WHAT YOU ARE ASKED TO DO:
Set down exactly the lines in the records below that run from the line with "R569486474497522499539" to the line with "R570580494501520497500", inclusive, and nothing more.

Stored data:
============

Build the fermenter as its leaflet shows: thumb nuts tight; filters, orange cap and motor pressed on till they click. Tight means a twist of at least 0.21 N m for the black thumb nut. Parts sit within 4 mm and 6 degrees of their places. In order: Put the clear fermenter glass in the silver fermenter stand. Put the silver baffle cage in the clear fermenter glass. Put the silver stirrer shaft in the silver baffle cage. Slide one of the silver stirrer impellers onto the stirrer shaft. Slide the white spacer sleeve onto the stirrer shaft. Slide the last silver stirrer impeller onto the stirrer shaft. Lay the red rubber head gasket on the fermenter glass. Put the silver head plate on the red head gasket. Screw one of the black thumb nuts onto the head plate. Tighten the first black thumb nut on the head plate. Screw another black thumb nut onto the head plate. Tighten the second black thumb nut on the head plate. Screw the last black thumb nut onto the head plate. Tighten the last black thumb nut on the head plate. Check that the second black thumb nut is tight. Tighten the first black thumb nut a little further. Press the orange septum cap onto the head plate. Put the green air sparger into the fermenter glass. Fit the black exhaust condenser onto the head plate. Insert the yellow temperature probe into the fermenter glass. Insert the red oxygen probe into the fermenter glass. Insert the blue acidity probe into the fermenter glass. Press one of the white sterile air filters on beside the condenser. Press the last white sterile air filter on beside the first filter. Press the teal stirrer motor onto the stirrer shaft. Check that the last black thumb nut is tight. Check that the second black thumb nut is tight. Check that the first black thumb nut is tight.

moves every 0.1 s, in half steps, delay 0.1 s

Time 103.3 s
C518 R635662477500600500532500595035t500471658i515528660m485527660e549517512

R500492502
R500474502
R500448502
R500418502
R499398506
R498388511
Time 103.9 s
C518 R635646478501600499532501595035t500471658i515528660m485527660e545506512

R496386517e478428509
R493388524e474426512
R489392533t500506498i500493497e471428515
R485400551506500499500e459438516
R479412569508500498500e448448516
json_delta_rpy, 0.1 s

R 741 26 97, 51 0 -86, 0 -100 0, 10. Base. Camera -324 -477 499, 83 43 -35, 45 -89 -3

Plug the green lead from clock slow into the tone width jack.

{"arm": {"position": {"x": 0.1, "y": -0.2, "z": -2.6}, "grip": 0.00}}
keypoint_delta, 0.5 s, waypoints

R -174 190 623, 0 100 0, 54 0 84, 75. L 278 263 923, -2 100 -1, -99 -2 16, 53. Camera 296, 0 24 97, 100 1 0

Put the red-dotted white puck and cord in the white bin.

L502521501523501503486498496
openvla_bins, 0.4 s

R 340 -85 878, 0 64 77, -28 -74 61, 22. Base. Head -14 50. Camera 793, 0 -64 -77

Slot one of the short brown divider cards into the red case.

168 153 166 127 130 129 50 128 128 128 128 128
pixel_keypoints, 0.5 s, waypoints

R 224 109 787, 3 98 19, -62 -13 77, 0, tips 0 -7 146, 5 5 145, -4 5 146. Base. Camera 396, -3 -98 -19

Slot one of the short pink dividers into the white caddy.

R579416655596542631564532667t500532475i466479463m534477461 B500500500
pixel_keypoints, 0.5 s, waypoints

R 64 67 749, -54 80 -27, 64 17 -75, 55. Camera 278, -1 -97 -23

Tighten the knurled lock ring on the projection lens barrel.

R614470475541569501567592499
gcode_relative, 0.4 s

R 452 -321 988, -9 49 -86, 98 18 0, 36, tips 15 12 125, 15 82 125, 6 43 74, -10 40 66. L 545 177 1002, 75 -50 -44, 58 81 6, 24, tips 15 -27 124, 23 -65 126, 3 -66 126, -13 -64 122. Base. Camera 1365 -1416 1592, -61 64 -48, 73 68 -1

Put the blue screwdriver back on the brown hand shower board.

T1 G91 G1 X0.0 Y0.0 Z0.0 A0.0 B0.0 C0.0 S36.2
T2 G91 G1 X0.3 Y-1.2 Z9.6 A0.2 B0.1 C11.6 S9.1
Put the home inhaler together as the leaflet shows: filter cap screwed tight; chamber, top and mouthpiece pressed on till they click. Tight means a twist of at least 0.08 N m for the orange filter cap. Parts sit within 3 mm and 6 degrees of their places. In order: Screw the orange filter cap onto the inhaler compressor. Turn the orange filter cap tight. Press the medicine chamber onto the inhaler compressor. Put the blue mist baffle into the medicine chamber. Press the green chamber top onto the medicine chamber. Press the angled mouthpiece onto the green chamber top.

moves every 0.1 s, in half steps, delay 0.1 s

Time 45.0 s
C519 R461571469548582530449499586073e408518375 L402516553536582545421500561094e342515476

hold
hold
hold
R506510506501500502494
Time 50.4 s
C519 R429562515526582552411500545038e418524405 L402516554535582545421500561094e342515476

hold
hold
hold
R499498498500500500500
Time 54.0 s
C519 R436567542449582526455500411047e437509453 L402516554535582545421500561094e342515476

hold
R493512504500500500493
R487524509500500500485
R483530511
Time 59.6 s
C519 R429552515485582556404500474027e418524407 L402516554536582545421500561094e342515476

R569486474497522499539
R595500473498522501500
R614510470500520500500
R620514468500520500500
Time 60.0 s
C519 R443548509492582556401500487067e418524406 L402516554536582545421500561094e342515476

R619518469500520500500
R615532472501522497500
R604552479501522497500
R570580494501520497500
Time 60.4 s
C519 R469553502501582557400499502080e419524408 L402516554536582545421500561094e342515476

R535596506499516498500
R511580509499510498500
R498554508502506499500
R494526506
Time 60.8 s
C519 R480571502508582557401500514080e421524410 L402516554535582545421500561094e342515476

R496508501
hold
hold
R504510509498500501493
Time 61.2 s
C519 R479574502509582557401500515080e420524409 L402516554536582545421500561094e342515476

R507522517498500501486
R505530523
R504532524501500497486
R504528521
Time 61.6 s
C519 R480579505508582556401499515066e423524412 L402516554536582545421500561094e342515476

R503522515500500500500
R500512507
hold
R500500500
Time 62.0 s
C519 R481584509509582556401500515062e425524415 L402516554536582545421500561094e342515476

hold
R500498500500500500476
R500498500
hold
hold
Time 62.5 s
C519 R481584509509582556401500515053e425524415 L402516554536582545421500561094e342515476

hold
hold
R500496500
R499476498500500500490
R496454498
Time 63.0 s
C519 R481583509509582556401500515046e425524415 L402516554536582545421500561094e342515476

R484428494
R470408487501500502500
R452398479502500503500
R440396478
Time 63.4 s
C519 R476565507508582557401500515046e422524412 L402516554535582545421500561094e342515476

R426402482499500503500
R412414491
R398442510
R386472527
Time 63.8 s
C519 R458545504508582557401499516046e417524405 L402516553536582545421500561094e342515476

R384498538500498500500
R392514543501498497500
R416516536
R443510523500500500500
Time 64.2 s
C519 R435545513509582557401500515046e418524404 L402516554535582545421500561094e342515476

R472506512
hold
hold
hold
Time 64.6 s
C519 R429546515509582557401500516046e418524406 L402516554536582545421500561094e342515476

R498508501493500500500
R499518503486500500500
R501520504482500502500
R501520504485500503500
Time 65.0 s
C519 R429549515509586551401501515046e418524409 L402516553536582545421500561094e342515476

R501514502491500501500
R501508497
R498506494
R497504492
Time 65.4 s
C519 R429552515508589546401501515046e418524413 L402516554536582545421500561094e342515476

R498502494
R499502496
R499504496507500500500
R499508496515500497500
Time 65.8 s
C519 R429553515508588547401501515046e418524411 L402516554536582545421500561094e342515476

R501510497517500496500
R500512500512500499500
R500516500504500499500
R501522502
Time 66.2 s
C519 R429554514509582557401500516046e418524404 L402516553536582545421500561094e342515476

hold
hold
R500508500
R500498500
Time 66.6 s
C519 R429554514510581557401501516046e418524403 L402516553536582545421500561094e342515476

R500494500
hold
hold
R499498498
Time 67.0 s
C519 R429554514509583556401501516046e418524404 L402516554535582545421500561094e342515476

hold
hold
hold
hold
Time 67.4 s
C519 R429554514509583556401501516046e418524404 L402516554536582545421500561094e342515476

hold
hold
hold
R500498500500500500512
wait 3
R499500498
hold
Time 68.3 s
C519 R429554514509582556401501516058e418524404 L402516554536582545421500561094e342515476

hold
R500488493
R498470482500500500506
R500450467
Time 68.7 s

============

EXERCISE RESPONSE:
R569486474497522499539
R595500473498522501500
R614510470500520500500
R620514468500520500500
Time 60.0 s
C519 R443548509492582556401500487067e418524406 L402516554536582545421500561094e342515476

R619518469500520500500
R615532472501522497500
R604552479501522497500
R570580494501520497500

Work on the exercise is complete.